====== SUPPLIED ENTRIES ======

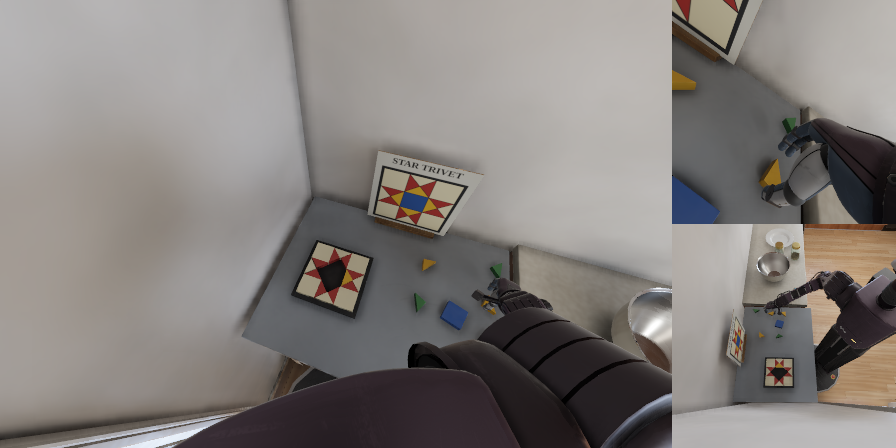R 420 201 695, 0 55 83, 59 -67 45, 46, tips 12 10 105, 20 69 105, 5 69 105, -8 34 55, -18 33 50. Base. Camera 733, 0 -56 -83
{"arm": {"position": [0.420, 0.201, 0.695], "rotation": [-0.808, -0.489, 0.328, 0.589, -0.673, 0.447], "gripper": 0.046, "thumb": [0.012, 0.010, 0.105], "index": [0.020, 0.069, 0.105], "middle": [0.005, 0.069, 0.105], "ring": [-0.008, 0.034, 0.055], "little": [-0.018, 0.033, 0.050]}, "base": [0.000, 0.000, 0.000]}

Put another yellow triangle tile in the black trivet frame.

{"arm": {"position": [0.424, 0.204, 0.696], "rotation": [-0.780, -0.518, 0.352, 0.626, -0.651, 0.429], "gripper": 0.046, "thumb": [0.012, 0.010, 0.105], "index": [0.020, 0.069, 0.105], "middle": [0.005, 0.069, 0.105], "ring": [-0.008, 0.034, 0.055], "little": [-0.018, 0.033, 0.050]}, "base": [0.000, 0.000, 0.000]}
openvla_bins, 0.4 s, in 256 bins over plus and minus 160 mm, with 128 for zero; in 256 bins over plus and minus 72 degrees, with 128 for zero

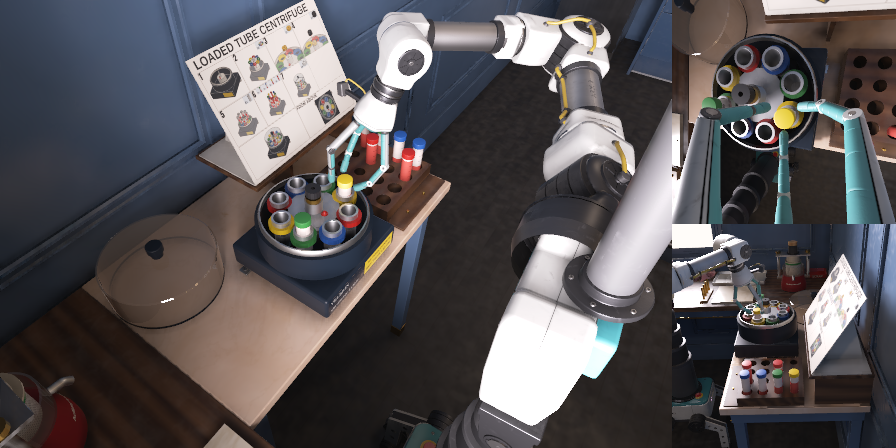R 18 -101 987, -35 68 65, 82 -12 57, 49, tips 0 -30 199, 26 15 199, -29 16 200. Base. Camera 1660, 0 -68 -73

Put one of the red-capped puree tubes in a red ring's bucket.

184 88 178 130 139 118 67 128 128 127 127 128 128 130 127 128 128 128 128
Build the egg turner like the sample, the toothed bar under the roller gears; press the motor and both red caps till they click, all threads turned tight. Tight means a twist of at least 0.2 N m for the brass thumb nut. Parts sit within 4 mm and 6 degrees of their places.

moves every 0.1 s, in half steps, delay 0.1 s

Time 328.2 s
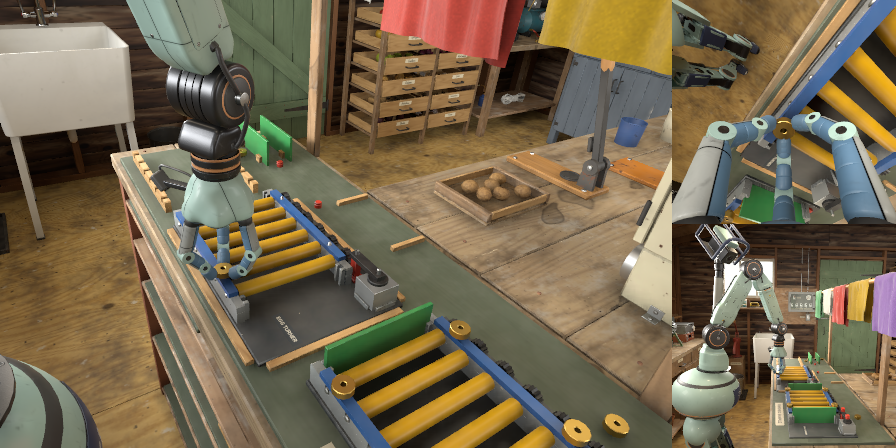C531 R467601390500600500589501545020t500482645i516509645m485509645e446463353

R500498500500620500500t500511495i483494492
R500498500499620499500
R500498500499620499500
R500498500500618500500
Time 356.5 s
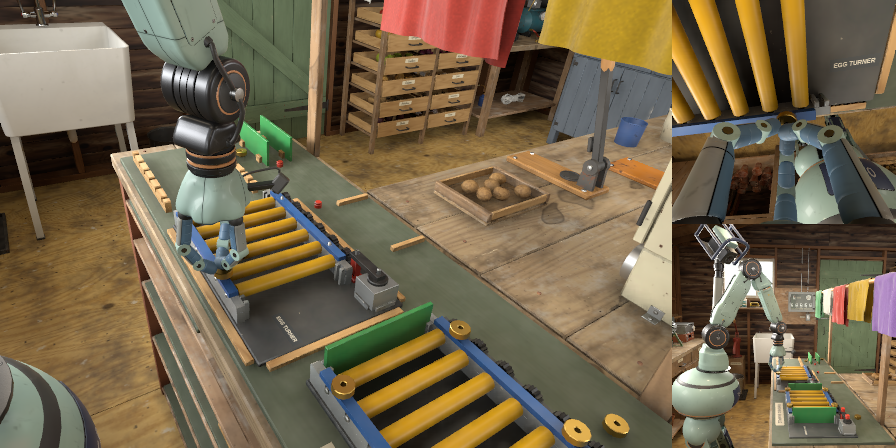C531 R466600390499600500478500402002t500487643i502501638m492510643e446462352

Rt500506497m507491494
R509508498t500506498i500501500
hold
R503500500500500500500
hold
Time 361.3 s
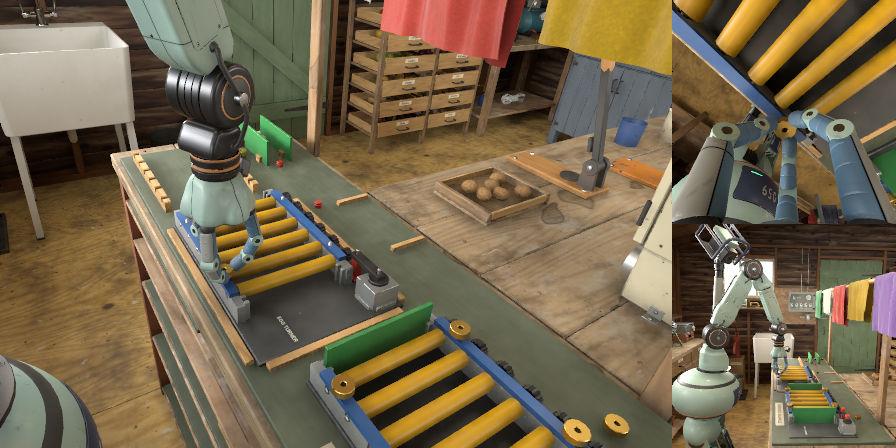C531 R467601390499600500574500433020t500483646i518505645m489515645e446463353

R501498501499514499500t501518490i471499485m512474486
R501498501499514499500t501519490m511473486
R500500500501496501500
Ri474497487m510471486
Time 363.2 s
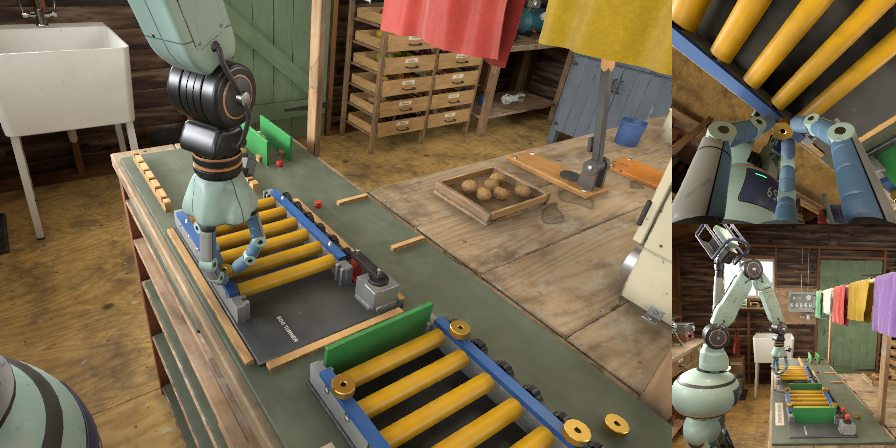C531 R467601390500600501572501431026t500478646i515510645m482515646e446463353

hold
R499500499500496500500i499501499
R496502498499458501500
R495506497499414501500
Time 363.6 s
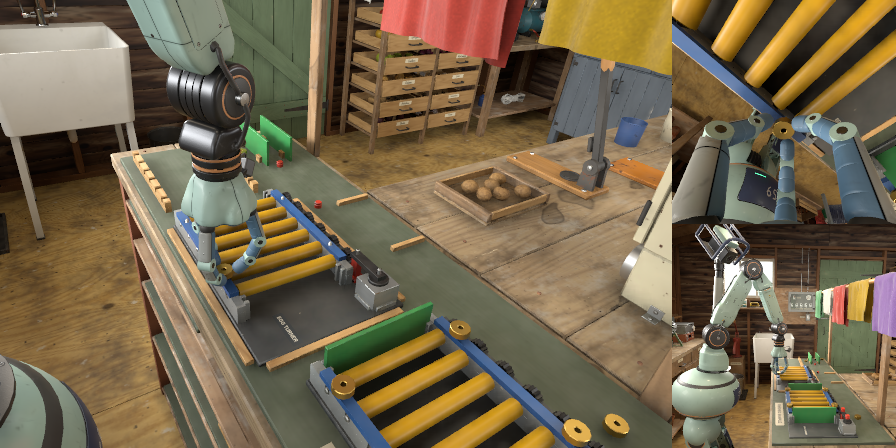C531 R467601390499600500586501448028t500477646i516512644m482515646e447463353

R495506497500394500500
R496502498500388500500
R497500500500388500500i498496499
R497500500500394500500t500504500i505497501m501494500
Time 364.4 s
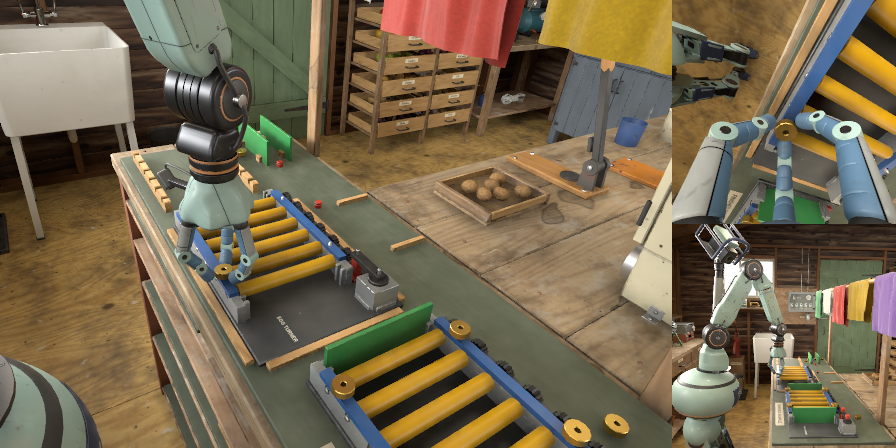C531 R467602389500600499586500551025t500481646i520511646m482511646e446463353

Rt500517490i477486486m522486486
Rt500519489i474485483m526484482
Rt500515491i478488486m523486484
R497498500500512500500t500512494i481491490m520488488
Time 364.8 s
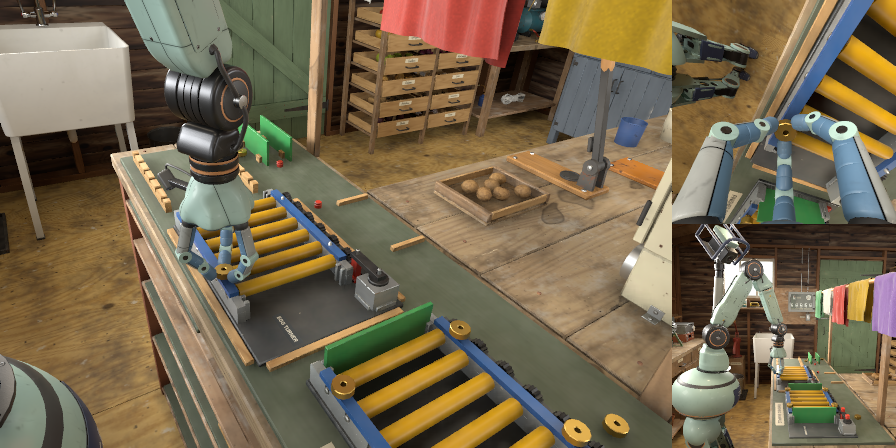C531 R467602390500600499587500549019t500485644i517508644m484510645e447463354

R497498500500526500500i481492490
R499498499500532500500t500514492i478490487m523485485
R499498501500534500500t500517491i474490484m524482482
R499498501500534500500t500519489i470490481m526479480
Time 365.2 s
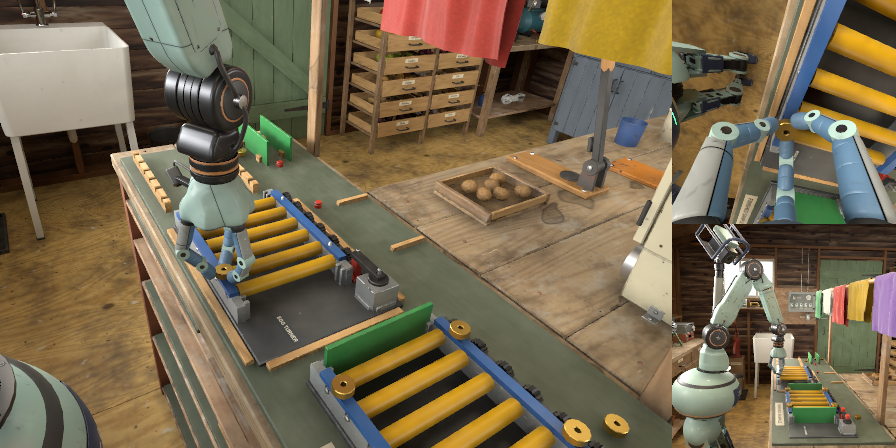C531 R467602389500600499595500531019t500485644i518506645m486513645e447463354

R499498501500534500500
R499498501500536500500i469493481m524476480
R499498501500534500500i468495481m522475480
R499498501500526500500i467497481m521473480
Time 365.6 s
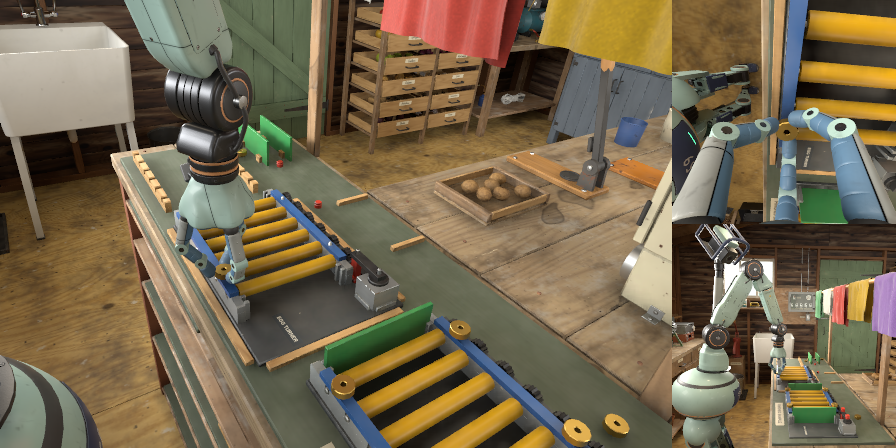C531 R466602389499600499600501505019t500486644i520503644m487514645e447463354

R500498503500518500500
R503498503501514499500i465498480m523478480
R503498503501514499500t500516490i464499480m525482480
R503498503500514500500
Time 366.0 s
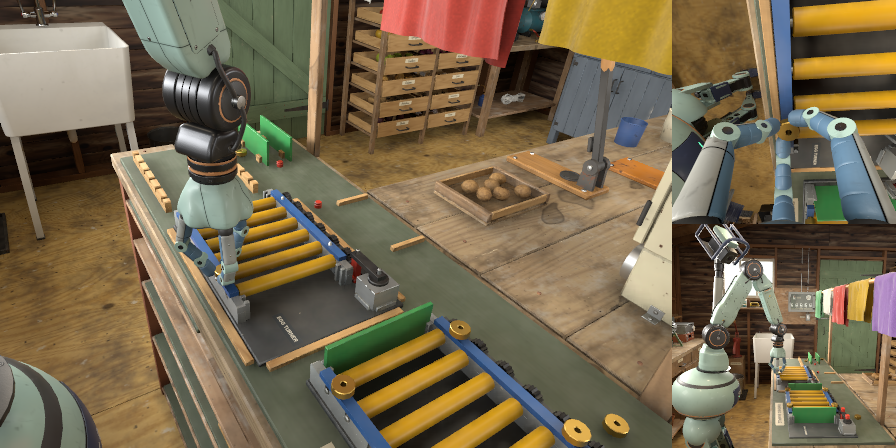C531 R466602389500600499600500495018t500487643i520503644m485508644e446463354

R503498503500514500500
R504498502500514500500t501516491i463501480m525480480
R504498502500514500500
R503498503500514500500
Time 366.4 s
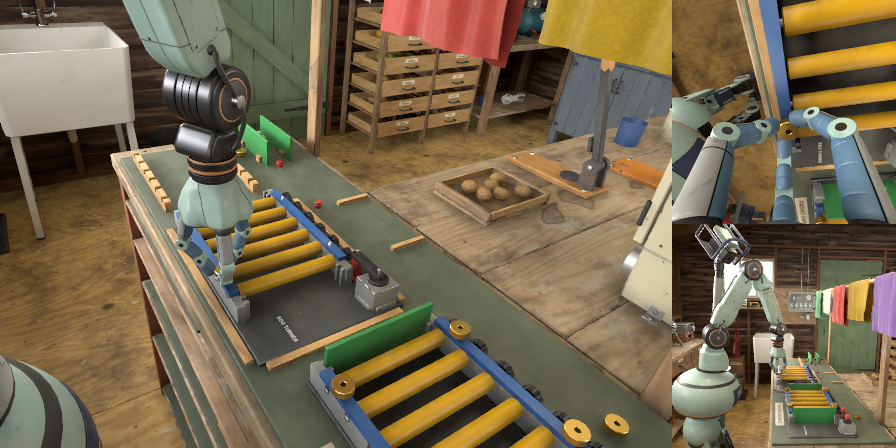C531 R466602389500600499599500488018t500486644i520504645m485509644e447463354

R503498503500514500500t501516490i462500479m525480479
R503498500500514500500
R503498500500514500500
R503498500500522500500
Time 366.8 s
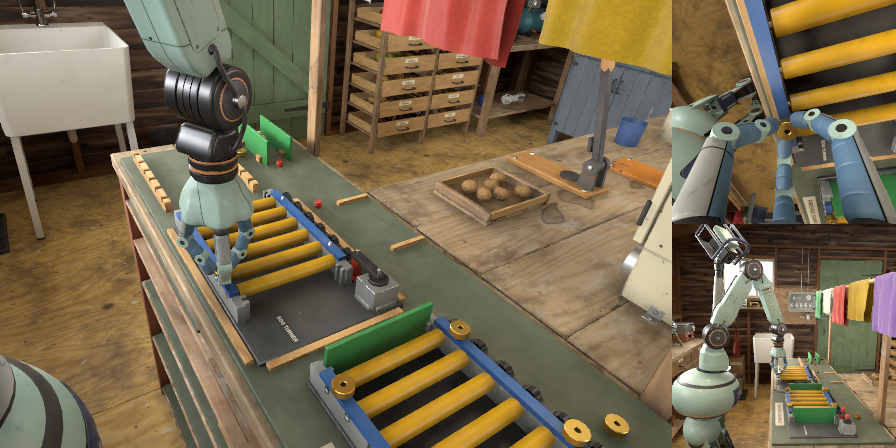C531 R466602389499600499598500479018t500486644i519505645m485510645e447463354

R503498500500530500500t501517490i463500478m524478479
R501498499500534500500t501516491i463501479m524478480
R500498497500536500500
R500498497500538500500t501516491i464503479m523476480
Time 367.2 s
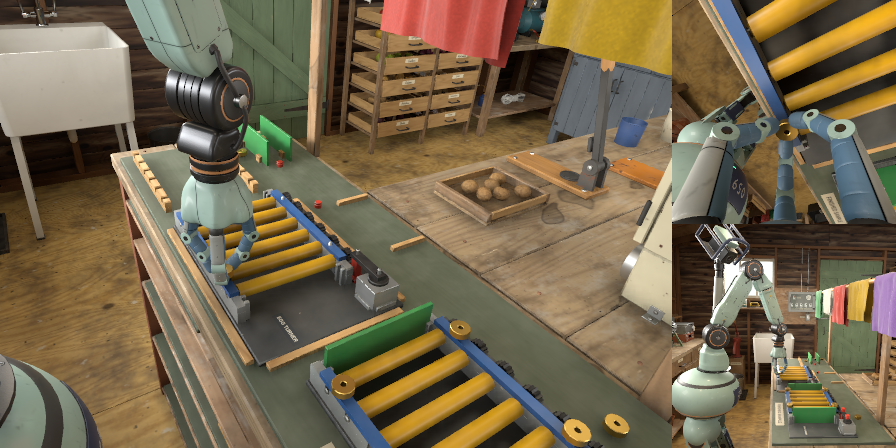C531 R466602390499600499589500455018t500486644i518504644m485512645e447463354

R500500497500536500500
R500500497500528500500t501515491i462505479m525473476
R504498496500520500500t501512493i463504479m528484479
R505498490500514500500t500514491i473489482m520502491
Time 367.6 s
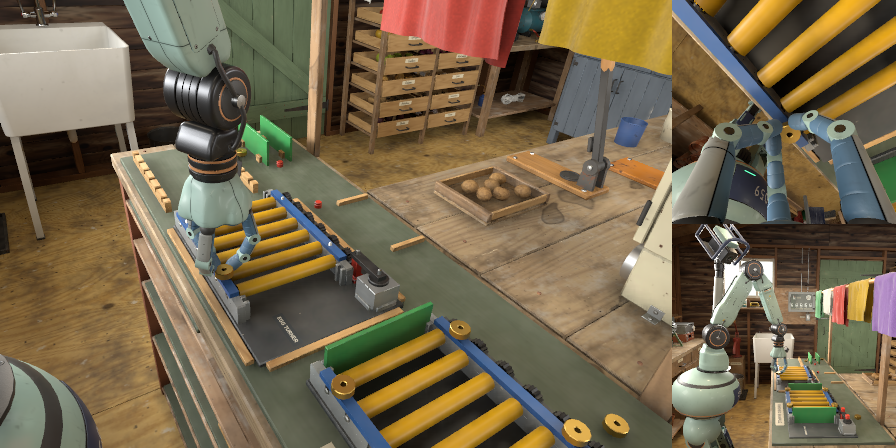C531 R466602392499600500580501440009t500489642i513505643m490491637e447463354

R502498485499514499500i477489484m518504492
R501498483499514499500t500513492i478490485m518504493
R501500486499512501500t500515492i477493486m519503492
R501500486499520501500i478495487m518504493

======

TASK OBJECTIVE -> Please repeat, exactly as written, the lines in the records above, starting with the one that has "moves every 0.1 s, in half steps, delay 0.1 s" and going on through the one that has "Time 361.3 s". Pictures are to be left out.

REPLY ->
moves every 0.1 s, in half steps, delay 0.1 s

Time 328.2 s
C531 R467601390500600500589501545020t500482645i516509645m485509645e446463353

R500498500500620500500t500511495i483494492
R500498500499620499500
R500498500499620499500
R500498500500618500500
Time 356.5 s
C531 R466600390499600500478500402002t500487643i502501638m492510643e446462352

Rt500506497m507491494
R509508498t500506498i500501500
hold
R503500500500500500500
hold
Time 361.3 s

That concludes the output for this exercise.